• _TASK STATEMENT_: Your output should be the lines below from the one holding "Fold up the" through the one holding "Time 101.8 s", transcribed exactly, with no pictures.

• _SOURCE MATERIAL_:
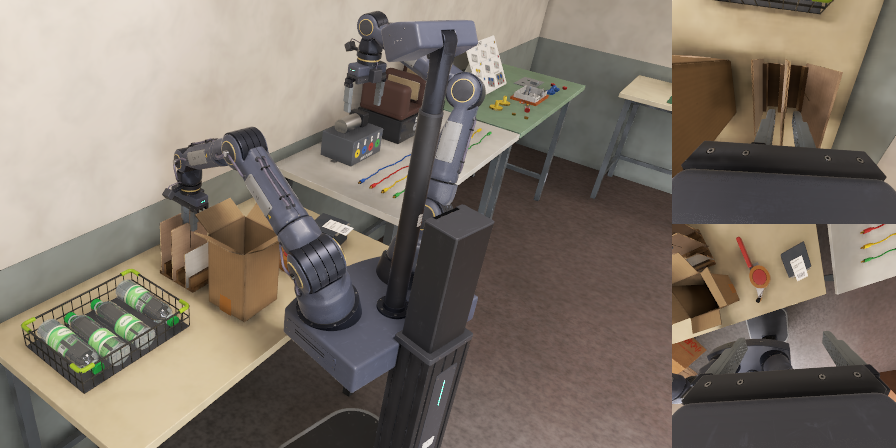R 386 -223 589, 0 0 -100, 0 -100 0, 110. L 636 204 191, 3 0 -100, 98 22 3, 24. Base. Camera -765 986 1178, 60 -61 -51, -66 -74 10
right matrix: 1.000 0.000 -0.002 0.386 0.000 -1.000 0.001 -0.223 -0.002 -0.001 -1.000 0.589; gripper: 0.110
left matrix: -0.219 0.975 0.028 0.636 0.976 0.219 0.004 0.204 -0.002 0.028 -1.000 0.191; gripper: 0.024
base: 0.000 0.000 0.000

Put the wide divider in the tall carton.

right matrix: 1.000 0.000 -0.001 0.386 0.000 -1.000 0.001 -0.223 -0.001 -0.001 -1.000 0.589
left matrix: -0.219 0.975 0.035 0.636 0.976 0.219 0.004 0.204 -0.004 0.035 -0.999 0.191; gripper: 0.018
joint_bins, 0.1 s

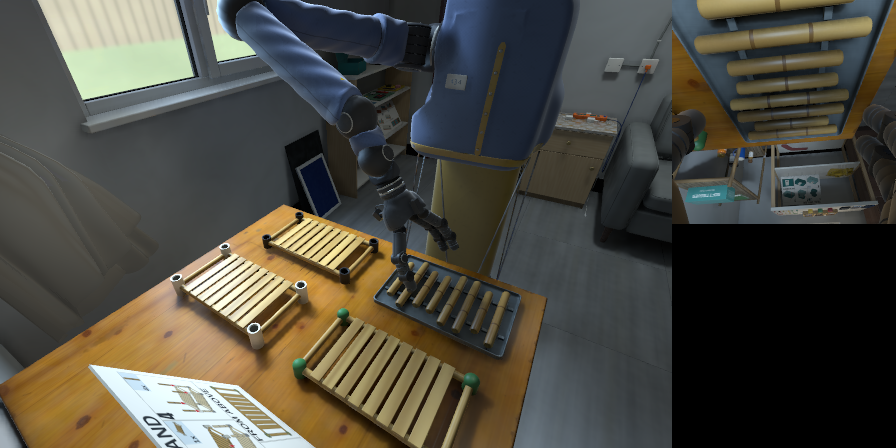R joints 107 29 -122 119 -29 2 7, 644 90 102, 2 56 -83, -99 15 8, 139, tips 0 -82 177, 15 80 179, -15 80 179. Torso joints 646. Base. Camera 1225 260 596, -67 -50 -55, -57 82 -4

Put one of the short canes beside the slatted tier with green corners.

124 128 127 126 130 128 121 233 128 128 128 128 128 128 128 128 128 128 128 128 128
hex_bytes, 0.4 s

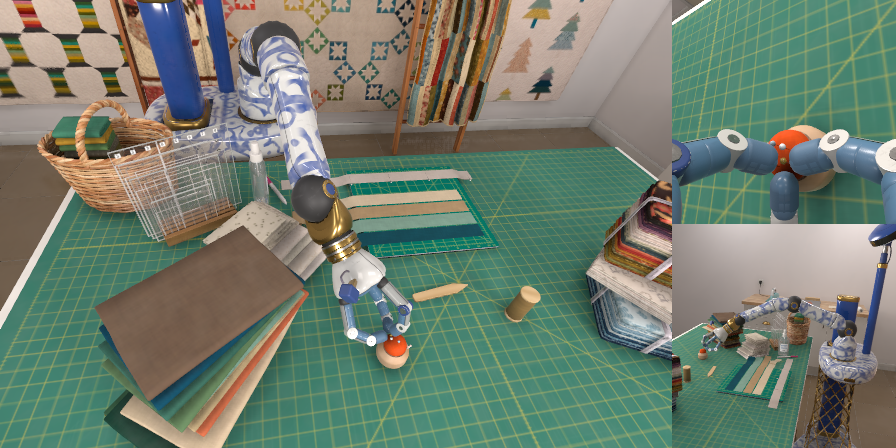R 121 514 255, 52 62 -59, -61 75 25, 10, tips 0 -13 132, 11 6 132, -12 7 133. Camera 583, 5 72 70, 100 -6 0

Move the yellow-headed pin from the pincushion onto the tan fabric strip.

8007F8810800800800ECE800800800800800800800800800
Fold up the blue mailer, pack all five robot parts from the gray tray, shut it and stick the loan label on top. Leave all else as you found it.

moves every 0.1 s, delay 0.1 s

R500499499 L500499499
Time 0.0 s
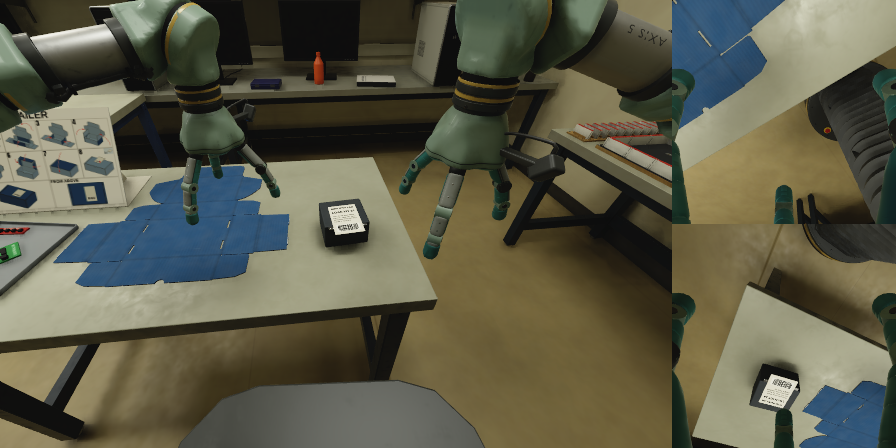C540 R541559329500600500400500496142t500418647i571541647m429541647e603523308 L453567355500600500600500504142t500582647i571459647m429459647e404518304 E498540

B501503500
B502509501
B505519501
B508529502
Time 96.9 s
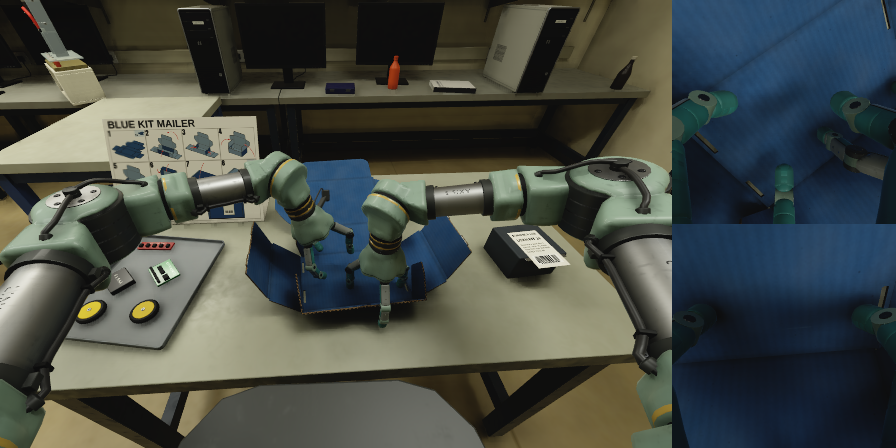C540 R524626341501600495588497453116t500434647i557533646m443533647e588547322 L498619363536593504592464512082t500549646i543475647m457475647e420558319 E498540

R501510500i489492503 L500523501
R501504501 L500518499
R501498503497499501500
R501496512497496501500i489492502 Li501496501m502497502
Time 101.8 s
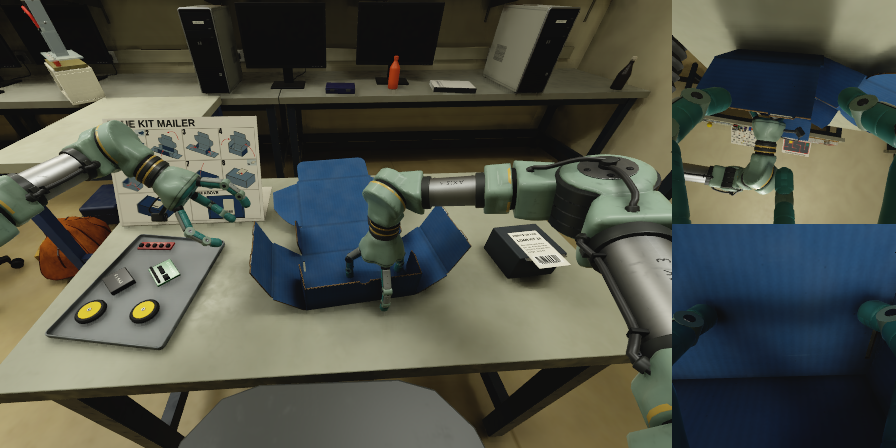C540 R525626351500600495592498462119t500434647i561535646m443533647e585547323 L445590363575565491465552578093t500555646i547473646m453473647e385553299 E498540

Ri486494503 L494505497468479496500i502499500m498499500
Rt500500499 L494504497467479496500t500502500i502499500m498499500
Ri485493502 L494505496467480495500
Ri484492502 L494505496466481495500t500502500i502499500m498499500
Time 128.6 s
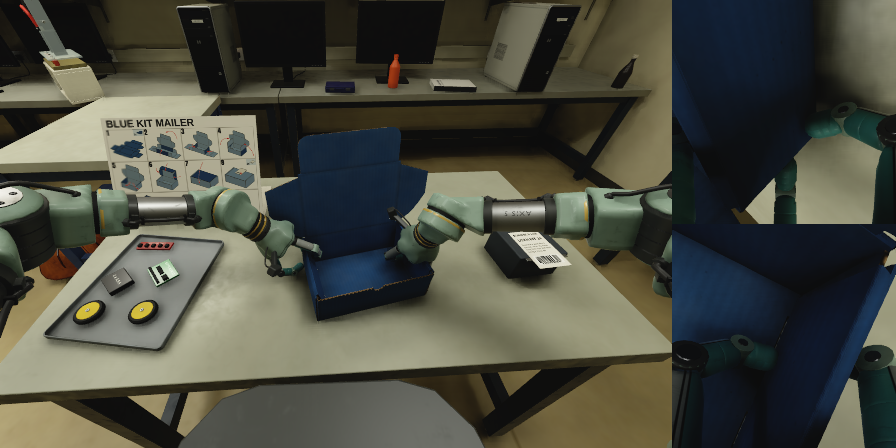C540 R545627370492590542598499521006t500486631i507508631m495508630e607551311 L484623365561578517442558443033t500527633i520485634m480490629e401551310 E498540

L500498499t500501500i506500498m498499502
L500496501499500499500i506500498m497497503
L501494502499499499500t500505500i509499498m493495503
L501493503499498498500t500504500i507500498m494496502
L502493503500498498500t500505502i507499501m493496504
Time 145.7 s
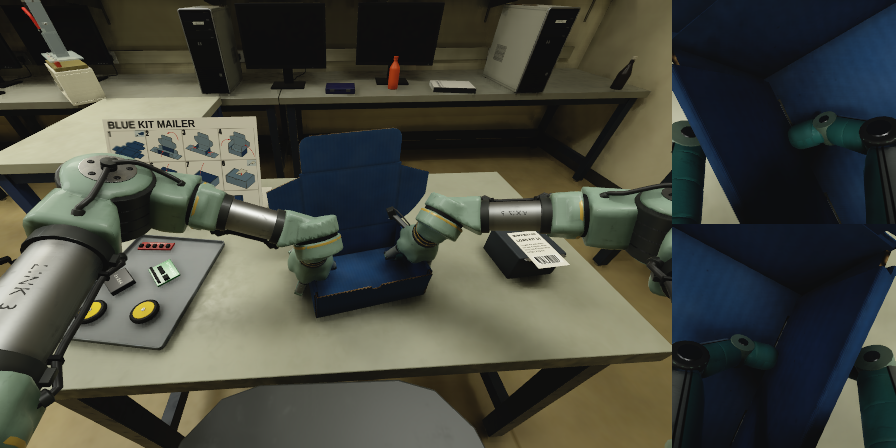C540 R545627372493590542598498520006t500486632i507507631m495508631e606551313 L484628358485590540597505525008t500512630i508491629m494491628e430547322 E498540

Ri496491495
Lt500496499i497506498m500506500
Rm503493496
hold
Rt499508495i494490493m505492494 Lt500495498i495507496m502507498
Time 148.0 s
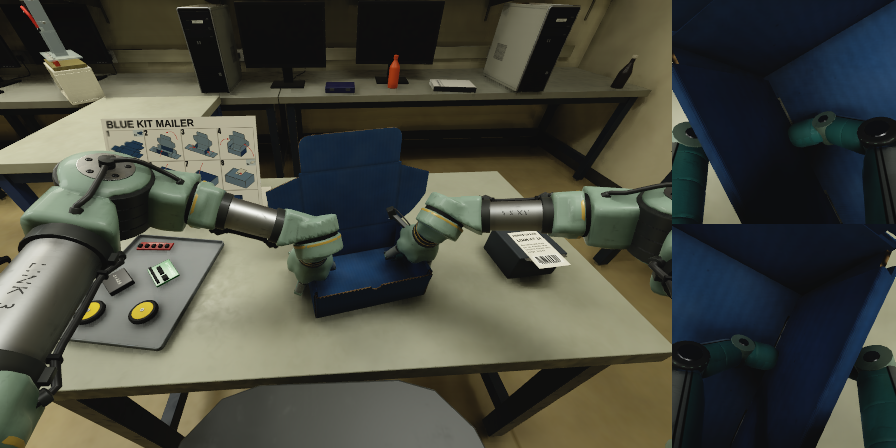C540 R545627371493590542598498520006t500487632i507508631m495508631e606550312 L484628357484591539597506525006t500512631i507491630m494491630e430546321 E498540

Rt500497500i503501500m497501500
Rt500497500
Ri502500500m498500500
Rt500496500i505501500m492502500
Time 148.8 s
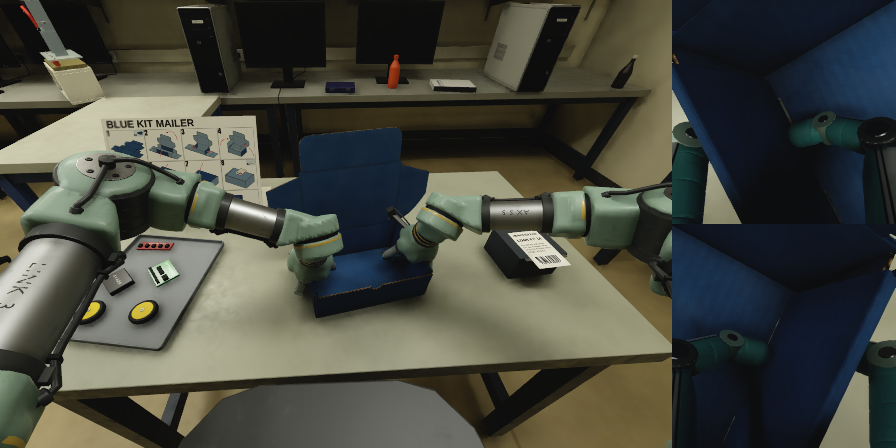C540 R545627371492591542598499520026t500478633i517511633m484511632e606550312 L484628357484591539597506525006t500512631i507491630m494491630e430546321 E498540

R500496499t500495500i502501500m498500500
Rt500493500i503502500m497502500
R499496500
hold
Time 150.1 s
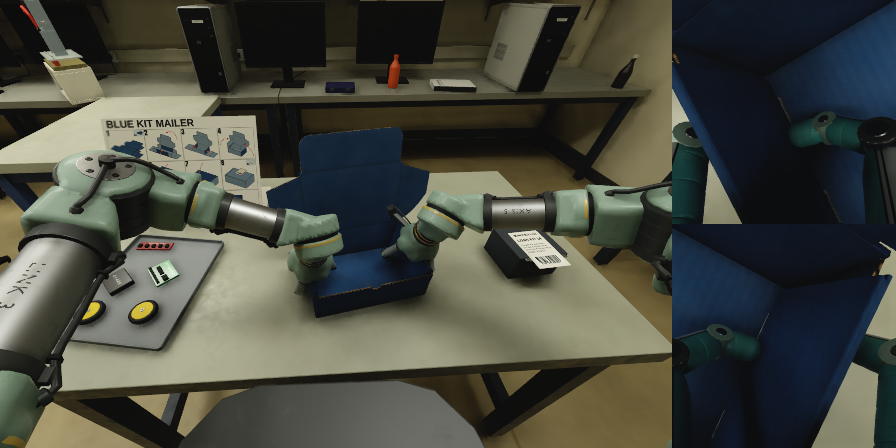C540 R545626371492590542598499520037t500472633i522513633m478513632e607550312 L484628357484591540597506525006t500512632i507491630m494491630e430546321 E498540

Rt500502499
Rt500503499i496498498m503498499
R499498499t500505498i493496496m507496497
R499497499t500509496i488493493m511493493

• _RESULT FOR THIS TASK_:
Fold up the blue mailer, pack all five robot parts from the gray tray, shut it and stick the loan label on top. Leave all else as you found it.

moves every 0.1 s, delay 0.1 s

R500499499 L500499499
Time 0.0 s
C540 R541559329500600500400500496142t500418647i571541647m429541647e603523308 L453567355500600500600500504142t500582647i571459647m429459647e404518304 E498540

B501503500
B502509501
B505519501
B508529502
Time 96.9 s
C540 R524626341501600495588497453116t500434647i557533646m443533647e588547322 L498619363536593504592464512082t500549646i543475647m457475647e420558319 E498540

R501510500i489492503 L500523501
R501504501 L500518499
R501498503497499501500
R501496512497496501500i489492502 Li501496501m502497502
Time 101.8 s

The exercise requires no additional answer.